Marshmallow doesn’t stop at soothing the inner linings of your body. She’s happy to soothe the outer lining of your body too. Used in a salve, or as a poultice marshmallows anti-inflammatory nature heals bruises, wounds, burns, boils, and dermatitis. As an emollient she likes to ease eczema, psoriasis, and dry skin.

A Little Hoodoo For Ya

Shockingly, marshmallow is said to be a feminine plant, ruled by the water element and the moon. In folklore Marshmallow was used as a funerary herb. It was associated with death and rebirth. People used to plant marshmallow by gravesites to honor those that had passed. Some traditions still use marshmallow in ancestry work. 

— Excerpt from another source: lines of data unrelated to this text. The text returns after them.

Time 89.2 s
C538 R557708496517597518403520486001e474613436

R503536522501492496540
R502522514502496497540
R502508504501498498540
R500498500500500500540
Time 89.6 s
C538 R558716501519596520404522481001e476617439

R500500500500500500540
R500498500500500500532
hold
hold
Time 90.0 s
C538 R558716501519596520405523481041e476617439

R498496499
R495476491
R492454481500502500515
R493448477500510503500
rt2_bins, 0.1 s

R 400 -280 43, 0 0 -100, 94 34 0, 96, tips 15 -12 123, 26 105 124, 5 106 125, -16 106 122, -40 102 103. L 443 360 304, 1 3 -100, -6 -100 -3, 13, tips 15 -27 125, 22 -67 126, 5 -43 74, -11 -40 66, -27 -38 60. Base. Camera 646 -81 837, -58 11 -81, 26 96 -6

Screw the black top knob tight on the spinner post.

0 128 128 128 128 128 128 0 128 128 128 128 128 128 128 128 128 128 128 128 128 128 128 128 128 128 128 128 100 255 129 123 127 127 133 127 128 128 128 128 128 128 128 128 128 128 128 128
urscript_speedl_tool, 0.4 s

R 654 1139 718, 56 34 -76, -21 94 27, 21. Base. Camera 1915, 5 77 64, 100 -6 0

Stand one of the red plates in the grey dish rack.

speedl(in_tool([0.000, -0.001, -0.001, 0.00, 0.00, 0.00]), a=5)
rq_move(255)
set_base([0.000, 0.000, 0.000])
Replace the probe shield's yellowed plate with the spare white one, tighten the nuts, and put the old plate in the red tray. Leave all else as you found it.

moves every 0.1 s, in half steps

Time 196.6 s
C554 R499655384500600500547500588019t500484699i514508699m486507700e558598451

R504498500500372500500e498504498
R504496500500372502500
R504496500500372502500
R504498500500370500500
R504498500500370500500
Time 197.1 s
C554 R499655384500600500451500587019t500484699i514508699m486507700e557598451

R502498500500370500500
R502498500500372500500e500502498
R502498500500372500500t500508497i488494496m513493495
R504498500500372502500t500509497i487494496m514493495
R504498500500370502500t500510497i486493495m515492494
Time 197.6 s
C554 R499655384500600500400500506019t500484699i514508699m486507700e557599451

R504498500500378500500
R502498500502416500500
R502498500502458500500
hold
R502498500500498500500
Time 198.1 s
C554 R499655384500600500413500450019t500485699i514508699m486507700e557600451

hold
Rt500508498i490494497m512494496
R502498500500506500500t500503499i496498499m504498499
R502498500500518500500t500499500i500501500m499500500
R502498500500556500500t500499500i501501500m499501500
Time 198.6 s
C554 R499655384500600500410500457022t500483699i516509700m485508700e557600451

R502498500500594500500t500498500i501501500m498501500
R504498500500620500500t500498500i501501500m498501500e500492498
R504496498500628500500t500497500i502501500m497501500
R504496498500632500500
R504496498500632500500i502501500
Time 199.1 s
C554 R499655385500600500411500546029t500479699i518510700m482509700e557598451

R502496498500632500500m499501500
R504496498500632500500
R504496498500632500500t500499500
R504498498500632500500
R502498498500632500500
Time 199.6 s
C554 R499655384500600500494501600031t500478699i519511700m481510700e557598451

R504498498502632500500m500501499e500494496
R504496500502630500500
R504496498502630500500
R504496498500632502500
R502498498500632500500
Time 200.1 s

It was also a popular ingredient in love and fertility potions. It was said that if you put a bunch of marshmallow in your window it will bring a straying partner home. I say skip the marshmallow and find a better partner, but to each their own. Marshmallow is also a cleansing herb for the body and spirit. It can be burnt in the same manner as sage or thyme to cleanse a space.

Growing Season

Fall is the season to harvest any type of root. The plants are past flowering and are starting to put their energy back into the ground. 

Early fall is the best time to sew marshmallow seeds. The seeds like to spend a few months in the cold before they start to sprout. Fall is also the season to harvest the roots once the plants are over two years old. You can sew the seeds in the spring, but they may have to be refrigerated first. Once summer rolls around she will put on quite the show with her beautiful blooms.

Precautions and Contraindications

Marshmallow is generally safe and has little to no known adverse effects. She can, however, interfere with the absorption of other drugs or herbs due to her coating nature. Wait about an hour after you take medications to partake of marshmallows magic.